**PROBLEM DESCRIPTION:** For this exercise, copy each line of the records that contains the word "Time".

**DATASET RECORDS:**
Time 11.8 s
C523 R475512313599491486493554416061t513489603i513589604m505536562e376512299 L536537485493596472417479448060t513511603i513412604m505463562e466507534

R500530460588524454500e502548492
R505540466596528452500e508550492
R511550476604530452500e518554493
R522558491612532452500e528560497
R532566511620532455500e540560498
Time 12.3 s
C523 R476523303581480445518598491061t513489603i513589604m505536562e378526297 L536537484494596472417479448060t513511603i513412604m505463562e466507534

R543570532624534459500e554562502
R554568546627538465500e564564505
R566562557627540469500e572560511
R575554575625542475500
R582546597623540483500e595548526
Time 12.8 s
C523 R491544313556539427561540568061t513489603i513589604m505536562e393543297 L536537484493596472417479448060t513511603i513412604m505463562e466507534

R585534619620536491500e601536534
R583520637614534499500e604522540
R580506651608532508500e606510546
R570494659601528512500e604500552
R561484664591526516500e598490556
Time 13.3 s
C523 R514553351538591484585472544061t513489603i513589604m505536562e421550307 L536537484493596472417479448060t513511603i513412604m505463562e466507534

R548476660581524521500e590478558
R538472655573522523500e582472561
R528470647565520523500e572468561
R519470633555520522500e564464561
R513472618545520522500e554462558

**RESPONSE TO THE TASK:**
Time 11.8 s
Time 12.3 s
Time 12.8 s
Time 13.3 s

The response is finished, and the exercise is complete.